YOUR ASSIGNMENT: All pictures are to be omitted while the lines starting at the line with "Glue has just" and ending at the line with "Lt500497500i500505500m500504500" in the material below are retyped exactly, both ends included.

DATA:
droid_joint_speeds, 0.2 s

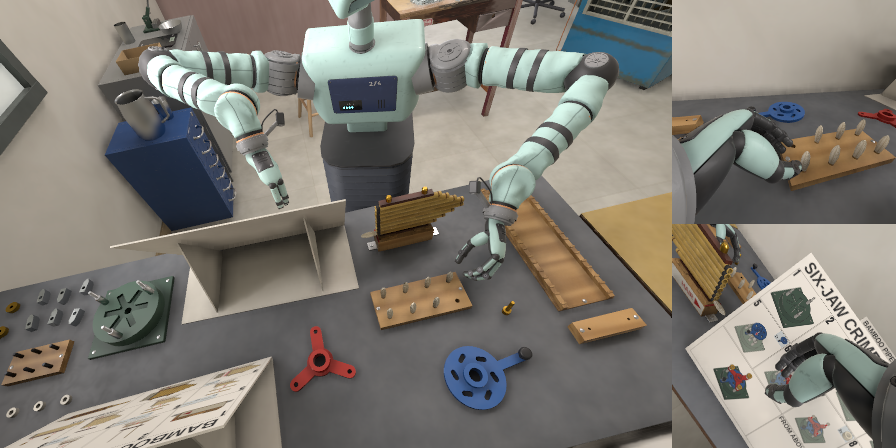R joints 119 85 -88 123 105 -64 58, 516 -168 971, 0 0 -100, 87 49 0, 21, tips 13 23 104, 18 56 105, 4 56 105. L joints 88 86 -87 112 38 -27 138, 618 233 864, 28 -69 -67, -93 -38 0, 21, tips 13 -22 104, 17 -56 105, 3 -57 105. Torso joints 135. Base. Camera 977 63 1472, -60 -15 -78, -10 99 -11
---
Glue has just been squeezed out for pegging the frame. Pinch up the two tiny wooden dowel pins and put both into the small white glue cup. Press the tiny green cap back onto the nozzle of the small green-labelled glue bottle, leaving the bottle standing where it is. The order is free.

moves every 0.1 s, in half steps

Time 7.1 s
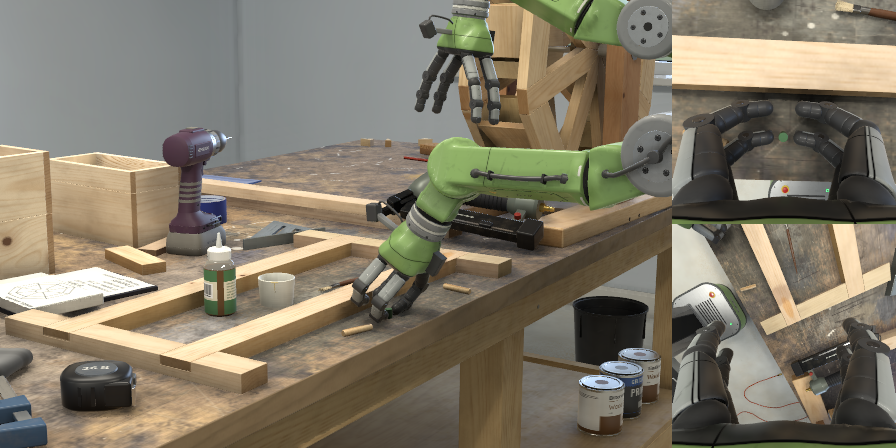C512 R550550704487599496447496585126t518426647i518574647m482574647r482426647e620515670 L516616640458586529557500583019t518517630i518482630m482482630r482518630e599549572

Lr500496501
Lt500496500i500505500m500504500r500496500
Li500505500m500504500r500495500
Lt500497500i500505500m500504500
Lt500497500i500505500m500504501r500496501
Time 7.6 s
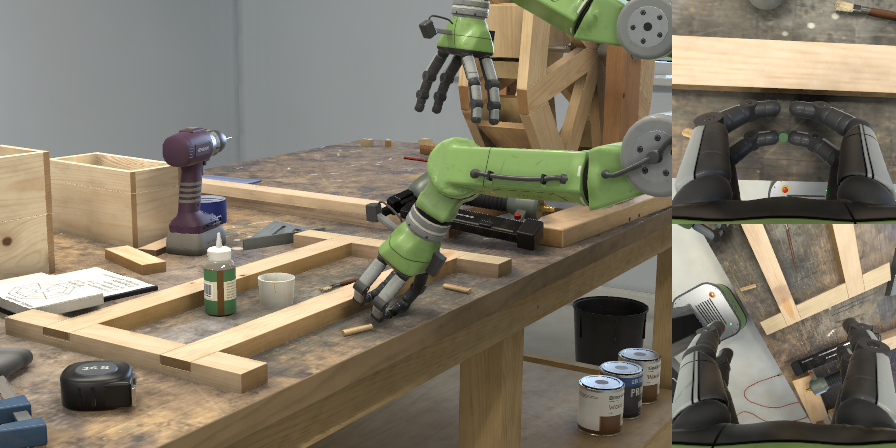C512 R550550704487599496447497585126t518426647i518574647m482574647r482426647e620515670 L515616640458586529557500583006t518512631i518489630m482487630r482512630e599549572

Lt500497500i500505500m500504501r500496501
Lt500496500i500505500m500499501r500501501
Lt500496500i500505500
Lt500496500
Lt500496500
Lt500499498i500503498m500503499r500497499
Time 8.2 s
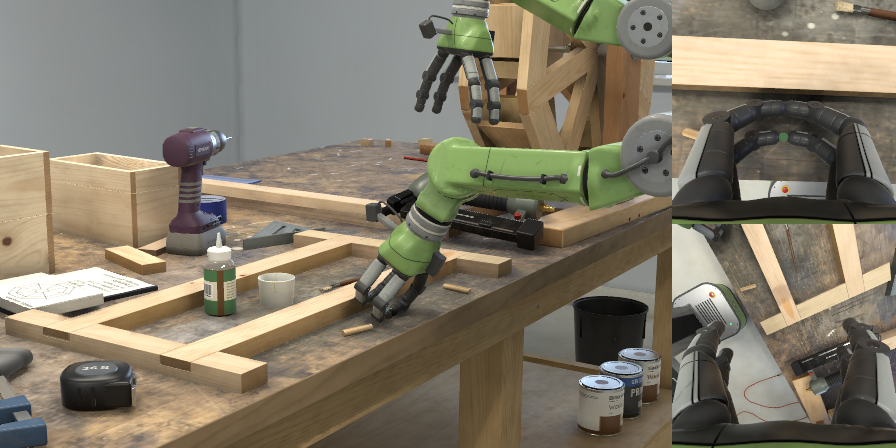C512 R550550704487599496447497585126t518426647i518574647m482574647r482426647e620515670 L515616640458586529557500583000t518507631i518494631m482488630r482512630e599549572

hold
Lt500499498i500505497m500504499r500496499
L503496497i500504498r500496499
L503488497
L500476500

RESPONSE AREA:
Glue has just been squeezed out for pegging the frame. Pinch up the two tiny wooden dowel pins and put both into the small white glue cup. Press the tiny green cap back onto the nozzle of the small green-labelled glue bottle, leaving the bottle standing where it is. The order is free.

moves every 0.1 s, in half steps

Time 7.1 s
C512 R550550704487599496447496585126t518426647i518574647m482574647r482426647e620515670 L516616640458586529557500583019t518517630i518482630m482482630r482518630e599549572

Lr500496501
Lt500496500i500505500m500504500r500496500
Li500505500m500504500r500495500
Lt500497500i500505500m500504500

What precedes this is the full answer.